Supported Dictionaries

  • Japanese: IPADIC (embedded), UniDic (embedded)
  • Korean: ko-dic (embedded)
  • Chinese: CC-CEDICT (embedded)
  • Custom: User dictionary support

Filter Types

Character Filters:

  • Mapping filter (character replacement)
  • Regex filter (pattern-based replacement)
  • Unicode normalization (NFKC, etc.)
  • Japanese iteration mark normalization

Token Filters:

  • Text case transformation (lowercase, uppercase)
  • Length filtering (min/max character length)
  • Stop words filtering
  • Japanese-specific filters (base form, reading form, etc.)
  • Korean-specific filters

Install project dependencies

Install Python

# Install Python
% pyenv install 3.13.5

Setup repository and activate virtual environment

# Clone lindera-python project repository
% git clone git@github.com:lindera/lindera-python.git
% cd lindera-python

# Set Python version for this project
% pyenv local 3.13.5

# Make Python virtual environment
% python -m venv .venv

# Activate Python virtual environment
% source .venv/bin/activate

# Initialize lindera-python project
(.venv) % make init

Install lindera-python as a library in the virtual environment

This command takes a long time because it builds a library that includes all the dictionaries.

(.venv) % make develop

Quick Start

Basic Tokenization

from lindera import TokenizerBuilder

# Create a tokenizer with default settings
builder = TokenizerBuilder()
builder.set_mode("normal")
builder.set_dictionary("embedded://ipadic")
tokenizer = builder.build()

# Tokenize Japanese text
text = "すもももももももものうち"
tokens = tokenizer.tokenize(text)

for token in tokens:
    print(f"Text: {token.text}, Position: {token.position}")

Using Character Filters

from lindera import TokenizerBuilder

# Create tokenizer builder
builder = TokenizerBuilder()
builder.set_mode("normal")
builder.set_dictionary("embedded://ipadic")

# Add character filters
builder.append_character_filter("mapping", {"mapping": {"ー": "-"}})
builder.append_character_filter("unicode_normalize", {"kind": "nfkc"})

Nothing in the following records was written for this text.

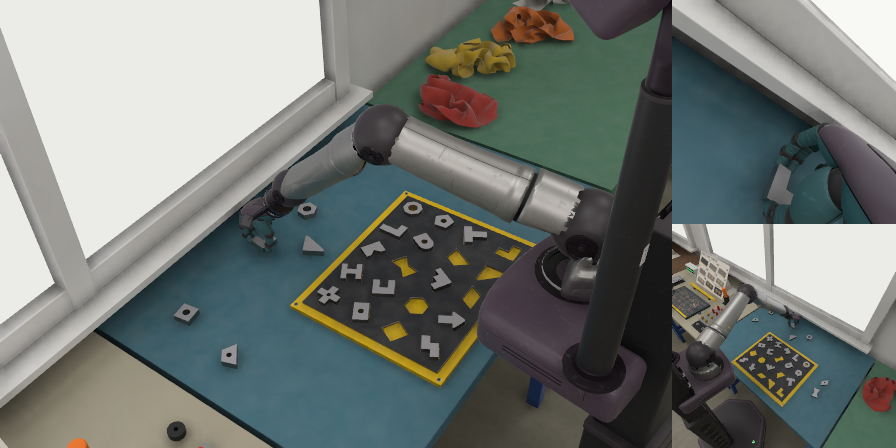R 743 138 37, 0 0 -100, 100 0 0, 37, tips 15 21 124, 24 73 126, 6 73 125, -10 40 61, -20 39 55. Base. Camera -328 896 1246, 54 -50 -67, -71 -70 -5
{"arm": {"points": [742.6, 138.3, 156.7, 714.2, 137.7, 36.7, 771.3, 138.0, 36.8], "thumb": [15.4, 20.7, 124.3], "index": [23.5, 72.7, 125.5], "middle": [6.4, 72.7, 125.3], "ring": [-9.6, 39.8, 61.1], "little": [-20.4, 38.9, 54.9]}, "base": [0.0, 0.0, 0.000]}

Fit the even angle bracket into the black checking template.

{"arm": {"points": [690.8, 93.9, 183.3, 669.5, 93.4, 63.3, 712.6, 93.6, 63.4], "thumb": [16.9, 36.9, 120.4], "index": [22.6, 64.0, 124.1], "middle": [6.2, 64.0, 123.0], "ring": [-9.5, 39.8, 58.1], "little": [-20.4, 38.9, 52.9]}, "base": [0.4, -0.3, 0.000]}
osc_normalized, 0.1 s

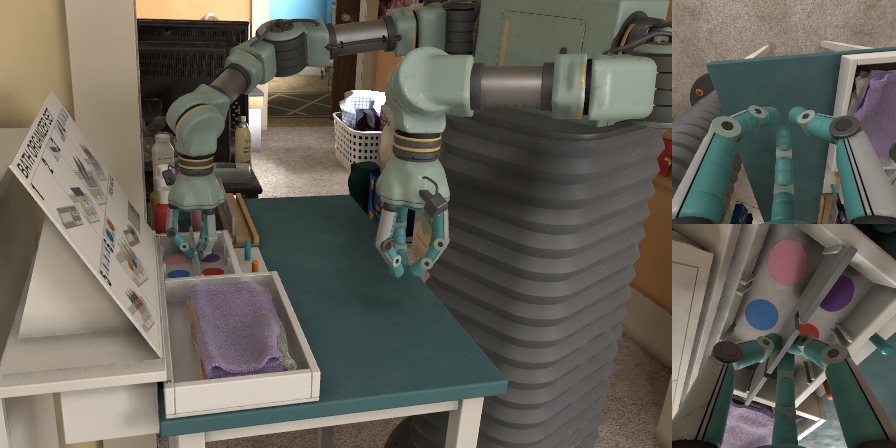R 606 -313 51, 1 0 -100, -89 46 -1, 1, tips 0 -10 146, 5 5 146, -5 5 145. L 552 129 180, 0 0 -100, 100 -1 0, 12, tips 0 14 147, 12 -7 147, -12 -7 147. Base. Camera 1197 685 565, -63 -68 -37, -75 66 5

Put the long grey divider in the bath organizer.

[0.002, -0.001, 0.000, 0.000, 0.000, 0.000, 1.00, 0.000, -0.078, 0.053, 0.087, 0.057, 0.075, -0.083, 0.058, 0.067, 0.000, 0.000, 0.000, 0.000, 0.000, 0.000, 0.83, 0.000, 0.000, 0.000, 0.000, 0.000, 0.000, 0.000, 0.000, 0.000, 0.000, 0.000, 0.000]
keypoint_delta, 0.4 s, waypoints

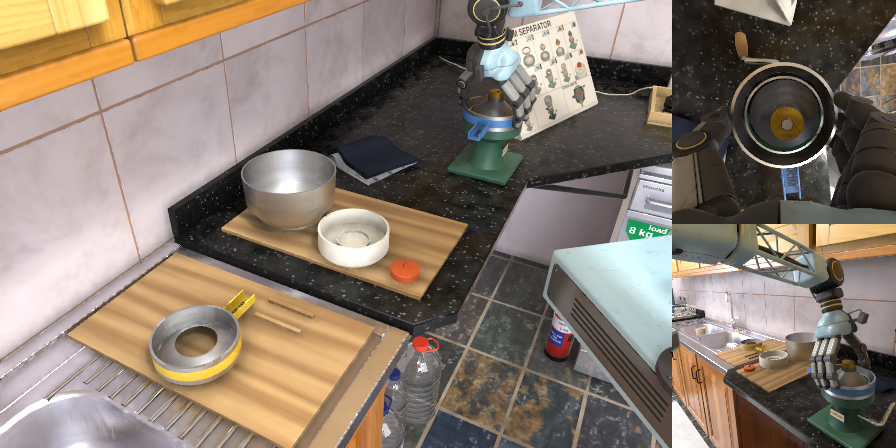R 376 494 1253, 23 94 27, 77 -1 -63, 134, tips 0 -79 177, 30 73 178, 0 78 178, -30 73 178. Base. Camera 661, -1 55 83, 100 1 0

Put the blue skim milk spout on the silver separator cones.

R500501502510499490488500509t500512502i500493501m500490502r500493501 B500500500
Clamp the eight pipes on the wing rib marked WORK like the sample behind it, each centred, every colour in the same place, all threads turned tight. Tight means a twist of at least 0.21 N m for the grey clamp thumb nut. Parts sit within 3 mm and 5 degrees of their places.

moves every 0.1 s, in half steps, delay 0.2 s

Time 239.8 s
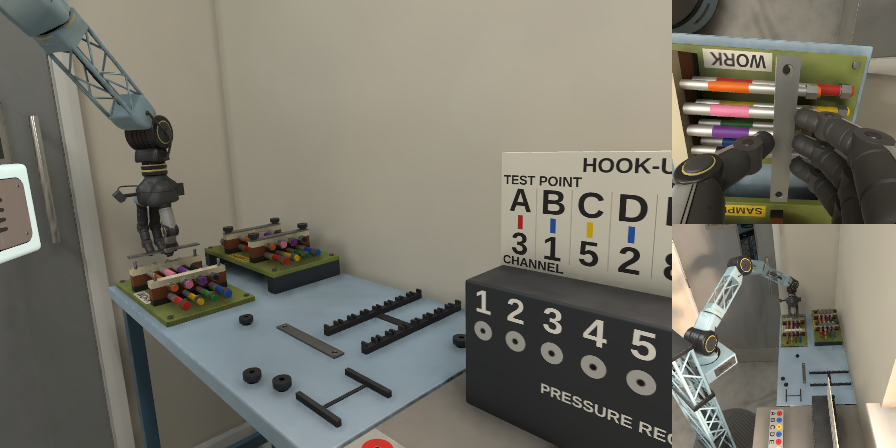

# Build tokenizer with filters
tokenizer = builder.build()
text = "テストー123"
tokens = tokenizer.tokenize(text)  # Will apply filters automatically

Using Token Filters

from lindera import TokenizerBuilder

# Create tokenizer builder
builder = TokenizerBuilder()
builder.set_mode("normal")
builder.set_dictionary("embedded://ipadic")

# Add token filters
builder.append_token_filter("lowercase")
builder.append_token_filter("length", {"min": 2, "max": 10})
builder.append_token_filter("japanese_stop_tags", {"tags": ["助詞", "助動詞"]})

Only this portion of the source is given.